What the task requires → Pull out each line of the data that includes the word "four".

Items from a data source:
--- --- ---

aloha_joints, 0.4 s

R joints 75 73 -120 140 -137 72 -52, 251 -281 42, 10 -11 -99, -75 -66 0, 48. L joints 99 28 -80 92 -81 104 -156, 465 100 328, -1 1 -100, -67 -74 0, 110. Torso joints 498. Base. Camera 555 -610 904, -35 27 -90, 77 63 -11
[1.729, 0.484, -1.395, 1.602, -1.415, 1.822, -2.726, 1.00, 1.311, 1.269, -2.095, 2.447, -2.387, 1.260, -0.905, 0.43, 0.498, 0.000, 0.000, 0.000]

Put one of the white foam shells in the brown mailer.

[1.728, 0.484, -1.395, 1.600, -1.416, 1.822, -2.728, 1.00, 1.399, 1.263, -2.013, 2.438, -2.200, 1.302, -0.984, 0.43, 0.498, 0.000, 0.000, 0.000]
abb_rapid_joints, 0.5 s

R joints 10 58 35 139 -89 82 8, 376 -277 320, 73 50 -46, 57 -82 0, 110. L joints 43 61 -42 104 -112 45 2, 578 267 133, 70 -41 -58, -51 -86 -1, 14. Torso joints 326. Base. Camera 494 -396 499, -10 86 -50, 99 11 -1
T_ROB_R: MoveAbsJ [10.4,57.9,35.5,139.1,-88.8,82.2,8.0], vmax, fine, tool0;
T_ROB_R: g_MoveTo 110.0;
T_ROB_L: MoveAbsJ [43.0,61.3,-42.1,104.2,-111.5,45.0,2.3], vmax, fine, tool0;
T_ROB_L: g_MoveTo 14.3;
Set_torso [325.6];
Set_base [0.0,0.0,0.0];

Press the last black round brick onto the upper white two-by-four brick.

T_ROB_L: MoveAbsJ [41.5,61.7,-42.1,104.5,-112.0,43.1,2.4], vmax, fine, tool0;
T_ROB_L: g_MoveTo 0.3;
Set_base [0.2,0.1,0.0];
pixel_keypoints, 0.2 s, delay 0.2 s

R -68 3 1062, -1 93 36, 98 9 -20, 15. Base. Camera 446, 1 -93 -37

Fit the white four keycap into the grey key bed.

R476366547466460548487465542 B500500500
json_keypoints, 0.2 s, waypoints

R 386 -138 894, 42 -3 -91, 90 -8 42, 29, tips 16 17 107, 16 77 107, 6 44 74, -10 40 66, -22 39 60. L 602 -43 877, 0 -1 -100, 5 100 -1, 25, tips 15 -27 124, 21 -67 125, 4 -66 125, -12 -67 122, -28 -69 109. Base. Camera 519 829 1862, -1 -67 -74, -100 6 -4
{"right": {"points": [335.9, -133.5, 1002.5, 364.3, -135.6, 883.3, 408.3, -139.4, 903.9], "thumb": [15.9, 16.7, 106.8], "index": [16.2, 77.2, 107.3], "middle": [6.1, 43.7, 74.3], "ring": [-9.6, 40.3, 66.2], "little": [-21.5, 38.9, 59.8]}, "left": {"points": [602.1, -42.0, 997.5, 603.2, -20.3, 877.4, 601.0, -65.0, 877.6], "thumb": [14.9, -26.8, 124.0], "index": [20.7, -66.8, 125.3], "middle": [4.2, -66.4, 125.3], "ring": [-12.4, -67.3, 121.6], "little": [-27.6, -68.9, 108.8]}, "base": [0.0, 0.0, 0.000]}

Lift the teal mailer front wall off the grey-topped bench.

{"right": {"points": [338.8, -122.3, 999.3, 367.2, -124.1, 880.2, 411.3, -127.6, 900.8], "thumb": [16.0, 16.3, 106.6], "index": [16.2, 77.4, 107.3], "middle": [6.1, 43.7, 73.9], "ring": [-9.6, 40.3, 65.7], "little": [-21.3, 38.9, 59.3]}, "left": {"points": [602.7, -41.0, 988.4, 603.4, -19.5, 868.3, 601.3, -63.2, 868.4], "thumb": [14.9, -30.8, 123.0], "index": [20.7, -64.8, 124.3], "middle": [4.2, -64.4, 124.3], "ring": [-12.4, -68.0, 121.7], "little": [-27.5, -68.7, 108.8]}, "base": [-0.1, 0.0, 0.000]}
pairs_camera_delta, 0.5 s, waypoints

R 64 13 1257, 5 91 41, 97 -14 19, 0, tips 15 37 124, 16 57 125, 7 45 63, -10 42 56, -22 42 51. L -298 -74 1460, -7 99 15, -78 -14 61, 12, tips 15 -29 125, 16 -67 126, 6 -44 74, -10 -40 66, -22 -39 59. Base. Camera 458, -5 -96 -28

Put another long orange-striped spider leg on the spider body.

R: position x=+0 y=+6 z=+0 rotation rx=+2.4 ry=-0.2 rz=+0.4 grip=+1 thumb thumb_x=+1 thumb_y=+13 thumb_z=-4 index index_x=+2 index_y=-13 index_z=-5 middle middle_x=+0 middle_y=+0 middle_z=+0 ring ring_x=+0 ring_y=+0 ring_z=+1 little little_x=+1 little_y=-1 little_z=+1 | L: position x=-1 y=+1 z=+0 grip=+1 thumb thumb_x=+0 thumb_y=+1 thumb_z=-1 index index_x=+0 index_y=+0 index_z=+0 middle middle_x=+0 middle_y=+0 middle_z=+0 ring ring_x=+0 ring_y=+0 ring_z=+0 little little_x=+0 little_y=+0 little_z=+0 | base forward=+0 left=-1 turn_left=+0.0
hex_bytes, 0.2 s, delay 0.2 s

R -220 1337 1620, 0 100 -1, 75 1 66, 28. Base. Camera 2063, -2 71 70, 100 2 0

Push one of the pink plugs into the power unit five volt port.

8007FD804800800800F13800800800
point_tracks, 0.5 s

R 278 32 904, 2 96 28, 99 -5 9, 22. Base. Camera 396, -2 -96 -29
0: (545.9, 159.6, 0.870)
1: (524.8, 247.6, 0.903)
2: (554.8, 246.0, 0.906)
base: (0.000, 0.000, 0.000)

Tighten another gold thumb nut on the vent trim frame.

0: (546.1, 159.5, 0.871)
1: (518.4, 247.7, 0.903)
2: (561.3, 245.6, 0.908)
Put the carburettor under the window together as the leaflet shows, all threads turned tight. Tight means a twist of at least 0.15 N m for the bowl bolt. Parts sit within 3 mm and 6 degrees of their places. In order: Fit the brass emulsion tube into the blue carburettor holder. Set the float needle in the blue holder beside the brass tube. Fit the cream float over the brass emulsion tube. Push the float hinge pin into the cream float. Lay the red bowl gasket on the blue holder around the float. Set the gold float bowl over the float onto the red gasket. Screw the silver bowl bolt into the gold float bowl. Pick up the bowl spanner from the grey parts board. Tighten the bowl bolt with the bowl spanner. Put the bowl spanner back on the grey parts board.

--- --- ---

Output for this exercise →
Press the last black round brick onto the upper white two-by-four brick.
Fit the white four keycap into the grey key bed.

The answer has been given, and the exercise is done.